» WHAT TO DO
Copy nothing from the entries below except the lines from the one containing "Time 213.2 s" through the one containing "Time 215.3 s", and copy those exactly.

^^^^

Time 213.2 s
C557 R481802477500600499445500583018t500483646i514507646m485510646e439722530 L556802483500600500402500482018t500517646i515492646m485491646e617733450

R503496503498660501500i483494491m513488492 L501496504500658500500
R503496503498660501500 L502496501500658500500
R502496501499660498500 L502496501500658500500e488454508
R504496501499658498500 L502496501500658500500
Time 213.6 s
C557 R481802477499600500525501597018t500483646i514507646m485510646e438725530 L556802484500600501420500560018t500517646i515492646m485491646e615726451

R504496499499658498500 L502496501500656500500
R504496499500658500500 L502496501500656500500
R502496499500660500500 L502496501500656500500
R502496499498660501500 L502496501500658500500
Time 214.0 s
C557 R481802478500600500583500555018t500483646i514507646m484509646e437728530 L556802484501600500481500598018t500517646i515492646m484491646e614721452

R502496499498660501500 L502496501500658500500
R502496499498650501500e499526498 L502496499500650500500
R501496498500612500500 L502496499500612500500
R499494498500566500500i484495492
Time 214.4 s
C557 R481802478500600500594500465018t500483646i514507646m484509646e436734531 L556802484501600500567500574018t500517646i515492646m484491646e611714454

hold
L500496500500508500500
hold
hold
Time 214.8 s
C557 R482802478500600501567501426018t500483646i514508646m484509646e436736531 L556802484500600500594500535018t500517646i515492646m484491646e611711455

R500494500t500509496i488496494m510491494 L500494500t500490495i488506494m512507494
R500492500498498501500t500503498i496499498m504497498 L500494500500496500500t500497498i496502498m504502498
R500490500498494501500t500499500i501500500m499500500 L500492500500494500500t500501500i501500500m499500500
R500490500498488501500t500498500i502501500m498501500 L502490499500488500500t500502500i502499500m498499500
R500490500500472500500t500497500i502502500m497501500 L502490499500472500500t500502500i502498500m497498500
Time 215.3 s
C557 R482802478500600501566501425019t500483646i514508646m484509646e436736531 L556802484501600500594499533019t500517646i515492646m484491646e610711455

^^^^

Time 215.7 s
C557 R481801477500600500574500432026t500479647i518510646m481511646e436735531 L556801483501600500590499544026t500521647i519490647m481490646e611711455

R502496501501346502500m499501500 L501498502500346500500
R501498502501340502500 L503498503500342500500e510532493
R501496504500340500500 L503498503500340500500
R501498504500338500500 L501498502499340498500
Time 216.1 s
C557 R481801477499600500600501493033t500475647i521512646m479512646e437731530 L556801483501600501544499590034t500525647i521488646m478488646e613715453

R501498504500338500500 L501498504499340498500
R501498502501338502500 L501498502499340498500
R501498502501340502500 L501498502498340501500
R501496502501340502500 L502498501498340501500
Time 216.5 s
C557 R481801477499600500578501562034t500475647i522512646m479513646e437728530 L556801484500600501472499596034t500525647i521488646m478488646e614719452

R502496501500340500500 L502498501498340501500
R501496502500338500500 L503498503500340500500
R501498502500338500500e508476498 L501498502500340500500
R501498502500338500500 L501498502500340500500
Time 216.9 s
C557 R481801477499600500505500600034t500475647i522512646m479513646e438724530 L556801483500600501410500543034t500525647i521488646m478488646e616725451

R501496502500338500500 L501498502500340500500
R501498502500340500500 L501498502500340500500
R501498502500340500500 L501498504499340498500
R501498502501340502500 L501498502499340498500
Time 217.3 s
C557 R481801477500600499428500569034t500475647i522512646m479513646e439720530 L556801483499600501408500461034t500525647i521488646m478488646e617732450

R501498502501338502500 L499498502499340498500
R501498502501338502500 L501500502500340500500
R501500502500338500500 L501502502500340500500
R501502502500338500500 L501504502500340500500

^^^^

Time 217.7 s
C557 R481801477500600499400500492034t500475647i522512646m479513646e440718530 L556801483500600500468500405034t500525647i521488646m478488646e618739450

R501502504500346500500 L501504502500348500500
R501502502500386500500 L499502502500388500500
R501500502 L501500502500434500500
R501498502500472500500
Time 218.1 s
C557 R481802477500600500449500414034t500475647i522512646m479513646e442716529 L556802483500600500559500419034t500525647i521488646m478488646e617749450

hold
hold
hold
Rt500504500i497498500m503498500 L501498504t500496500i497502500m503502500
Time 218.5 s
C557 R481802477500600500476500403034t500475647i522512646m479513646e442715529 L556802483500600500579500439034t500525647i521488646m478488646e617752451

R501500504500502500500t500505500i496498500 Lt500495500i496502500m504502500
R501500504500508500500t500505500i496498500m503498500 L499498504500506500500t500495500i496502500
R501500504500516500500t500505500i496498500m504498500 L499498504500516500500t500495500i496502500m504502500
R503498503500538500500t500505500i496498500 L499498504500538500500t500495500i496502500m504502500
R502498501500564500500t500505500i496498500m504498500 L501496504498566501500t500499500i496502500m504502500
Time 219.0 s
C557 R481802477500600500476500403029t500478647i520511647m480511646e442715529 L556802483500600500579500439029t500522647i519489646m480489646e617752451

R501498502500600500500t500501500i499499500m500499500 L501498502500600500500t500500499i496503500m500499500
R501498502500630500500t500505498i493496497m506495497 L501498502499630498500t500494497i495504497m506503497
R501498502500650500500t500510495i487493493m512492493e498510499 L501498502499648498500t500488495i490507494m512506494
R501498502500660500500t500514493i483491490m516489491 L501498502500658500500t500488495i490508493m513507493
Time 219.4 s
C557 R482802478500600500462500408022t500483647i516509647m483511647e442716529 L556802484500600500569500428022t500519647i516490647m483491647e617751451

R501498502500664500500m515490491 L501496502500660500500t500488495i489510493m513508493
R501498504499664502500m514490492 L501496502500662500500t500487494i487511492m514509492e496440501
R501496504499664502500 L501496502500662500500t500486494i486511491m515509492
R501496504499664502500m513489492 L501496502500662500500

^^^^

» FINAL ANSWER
Time 213.2 s
C557 R481802477500600499445500583018t500483646i514507646m485510646e439722530 L556802483500600500402500482018t500517646i515492646m485491646e617733450

R503496503498660501500i483494491m513488492 L501496504500658500500
R503496503498660501500 L502496501500658500500
R502496501499660498500 L502496501500658500500e488454508
R504496501499658498500 L502496501500658500500
Time 213.6 s
C557 R481802477499600500525501597018t500483646i514507646m485510646e438725530 L556802484500600501420500560018t500517646i515492646m485491646e615726451

R504496499499658498500 L502496501500656500500
R504496499500658500500 L502496501500656500500
R502496499500660500500 L502496501500656500500
R502496499498660501500 L502496501500658500500
Time 214.0 s
C557 R481802478500600500583500555018t500483646i514507646m484509646e437728530 L556802484501600500481500598018t500517646i515492646m484491646e614721452

R502496499498660501500 L502496501500658500500
R502496499498650501500e499526498 L502496499500650500500
R501496498500612500500 L502496499500612500500
R499494498500566500500i484495492
Time 214.4 s
C557 R481802478500600500594500465018t500483646i514507646m484509646e436734531 L556802484501600500567500574018t500517646i515492646m484491646e611714454

hold
L500496500500508500500
hold
hold
Time 214.8 s
C557 R482802478500600501567501426018t500483646i514508646m484509646e436736531 L556802484500600500594500535018t500517646i515492646m484491646e611711455

R500494500t500509496i488496494m510491494 L500494500t500490495i488506494m512507494
R500492500498498501500t500503498i496499498m504497498 L500494500500496500500t500497498i496502498m504502498
R500490500498494501500t500499500i501500500m499500500 L500492500500494500500t500501500i501500500m499500500
R500490500498488501500t500498500i502501500m498501500 L502490499500488500500t500502500i502499500m498499500
R500490500500472500500t500497500i502502500m497501500 L502490499500472500500t500502500i502498500m497498500
Time 215.3 s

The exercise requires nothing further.